We can calculate a net sentiment ratio as the positive minus negative divided by the sum of all tweets. This shows in stark terms how the balance of sentiment is worse for the United States than the other regions we are looking at. Further, both while both Russia and China are viewed negatively, on balance, they are viewed less poorly than both the USA and Europe.

tokens |> 
  pivot_wider(names_from = "sentiment",values_from = "n") |> 
  mutate(net_sentiment_ratio = (positive - negative)/(positive+negative+neutral)) |> 
  ggplot(aes(Area,net_sentiment_ratio)) + geom_col(fill = yellow1) + 
  geom_hline(yintercept = 0) + 
  theme_afri() + 
  labs(y = "Net Sentiment Ratio",
       title = "Not A Good Look For the USA",
       subtitle = "Net Sentiment of Tweets from Africa Mentioning a Northern Area or Africa",
       caption = "Source: Afrisenti Data Set")

Conclusion

While I think these results are truly interesting, please don’t read too much into them. This is not a carefully designed social science research project.

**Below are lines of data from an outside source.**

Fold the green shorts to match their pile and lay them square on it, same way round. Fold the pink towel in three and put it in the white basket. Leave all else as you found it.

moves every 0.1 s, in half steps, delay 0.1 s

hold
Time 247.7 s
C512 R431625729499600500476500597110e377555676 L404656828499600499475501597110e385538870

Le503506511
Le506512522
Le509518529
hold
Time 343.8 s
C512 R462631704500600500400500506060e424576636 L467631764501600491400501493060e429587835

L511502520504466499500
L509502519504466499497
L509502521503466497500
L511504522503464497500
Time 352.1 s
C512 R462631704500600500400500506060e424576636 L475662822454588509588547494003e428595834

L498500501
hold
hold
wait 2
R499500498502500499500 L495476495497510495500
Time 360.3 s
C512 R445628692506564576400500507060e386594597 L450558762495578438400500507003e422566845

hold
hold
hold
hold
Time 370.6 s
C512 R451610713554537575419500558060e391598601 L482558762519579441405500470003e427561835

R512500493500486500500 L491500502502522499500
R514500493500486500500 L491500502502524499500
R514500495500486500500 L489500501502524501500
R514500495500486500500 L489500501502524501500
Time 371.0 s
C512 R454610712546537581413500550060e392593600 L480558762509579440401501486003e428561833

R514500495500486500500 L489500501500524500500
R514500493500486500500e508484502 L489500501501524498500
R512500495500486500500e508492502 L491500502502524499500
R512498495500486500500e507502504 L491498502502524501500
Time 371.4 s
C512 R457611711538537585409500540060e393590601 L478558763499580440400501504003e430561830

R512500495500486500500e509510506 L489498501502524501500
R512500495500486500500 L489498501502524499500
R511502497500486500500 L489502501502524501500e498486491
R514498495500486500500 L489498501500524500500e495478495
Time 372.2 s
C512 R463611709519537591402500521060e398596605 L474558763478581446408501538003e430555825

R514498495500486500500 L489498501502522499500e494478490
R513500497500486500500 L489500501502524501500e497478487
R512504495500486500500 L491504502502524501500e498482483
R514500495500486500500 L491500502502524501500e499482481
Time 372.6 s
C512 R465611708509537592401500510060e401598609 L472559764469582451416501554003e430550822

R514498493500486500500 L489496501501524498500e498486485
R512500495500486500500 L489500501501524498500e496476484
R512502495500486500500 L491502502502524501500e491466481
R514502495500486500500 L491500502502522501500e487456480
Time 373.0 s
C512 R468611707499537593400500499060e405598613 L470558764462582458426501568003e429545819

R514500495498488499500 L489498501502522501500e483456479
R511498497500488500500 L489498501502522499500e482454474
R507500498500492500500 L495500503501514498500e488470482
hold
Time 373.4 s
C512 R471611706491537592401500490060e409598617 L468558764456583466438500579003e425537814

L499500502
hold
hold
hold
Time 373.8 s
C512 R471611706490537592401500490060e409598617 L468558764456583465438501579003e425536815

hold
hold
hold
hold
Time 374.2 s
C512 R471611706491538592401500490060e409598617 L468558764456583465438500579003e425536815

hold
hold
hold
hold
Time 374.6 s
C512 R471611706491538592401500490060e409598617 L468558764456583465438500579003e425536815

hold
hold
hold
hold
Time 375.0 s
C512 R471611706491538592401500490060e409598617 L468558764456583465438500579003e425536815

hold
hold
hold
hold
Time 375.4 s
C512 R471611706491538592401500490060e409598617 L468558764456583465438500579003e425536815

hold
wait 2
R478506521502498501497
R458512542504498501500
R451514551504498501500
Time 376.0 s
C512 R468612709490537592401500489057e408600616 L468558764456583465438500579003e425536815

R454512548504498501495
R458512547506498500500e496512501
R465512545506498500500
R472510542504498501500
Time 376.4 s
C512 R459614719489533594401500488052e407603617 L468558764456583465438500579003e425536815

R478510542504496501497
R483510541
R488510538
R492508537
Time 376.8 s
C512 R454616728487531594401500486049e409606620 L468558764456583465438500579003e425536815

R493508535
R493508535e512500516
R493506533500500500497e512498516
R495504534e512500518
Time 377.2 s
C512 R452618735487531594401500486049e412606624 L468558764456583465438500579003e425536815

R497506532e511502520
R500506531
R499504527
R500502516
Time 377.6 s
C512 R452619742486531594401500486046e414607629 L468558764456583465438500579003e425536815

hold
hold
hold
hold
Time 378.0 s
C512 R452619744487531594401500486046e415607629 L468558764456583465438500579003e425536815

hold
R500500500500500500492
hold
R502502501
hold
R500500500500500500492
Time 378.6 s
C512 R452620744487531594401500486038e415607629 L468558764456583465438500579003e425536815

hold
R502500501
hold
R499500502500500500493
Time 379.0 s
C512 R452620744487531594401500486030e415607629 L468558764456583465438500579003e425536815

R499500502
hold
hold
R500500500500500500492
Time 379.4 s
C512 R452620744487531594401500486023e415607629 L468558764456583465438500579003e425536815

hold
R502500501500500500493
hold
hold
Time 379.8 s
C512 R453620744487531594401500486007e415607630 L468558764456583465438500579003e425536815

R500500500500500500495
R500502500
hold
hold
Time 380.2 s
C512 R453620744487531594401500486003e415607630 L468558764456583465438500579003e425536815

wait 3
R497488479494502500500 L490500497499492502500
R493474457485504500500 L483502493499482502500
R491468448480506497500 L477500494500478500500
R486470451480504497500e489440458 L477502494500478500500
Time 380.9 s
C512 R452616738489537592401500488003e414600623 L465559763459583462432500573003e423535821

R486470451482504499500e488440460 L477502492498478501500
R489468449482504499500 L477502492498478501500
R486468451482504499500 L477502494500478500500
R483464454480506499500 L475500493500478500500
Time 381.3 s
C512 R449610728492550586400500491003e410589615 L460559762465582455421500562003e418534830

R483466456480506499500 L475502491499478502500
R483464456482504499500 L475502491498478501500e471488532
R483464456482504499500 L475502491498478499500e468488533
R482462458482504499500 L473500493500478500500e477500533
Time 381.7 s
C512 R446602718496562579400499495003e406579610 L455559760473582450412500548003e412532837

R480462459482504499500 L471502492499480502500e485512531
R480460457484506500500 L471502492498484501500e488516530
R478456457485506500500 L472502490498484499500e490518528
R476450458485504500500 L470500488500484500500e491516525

The results do align with our intuition gleaned from recent news about the “Global South” vs. the “Global North.” Given that this data set spans roughly ten years, this tension is not a new phenomenon.

The Afrisenti data set is a fascinating corpus and there are many more explorations we might do in it. As I write, it looks like Twitter is going to put its academic API behind a paywall. This is quite sad and will stifle the kind of important explorations serious researchers are able to do, not to mention curious amateurs like us.

References

Muhammad, Shamsuddeen Hassan, Idris Abdulmumin, Abinew Ali Ayele, Nedjma Ousidhoum, David Ifeoluwa Adelani, Seid Muhie Yimam, Ibrahim Sa’id Ahmad, et al. 2023. “AfriSenti: A Twitter Sentiment Analysis Benchmark for African Languages.” https://doi.org/10.48550/ARXIV.2302.08956.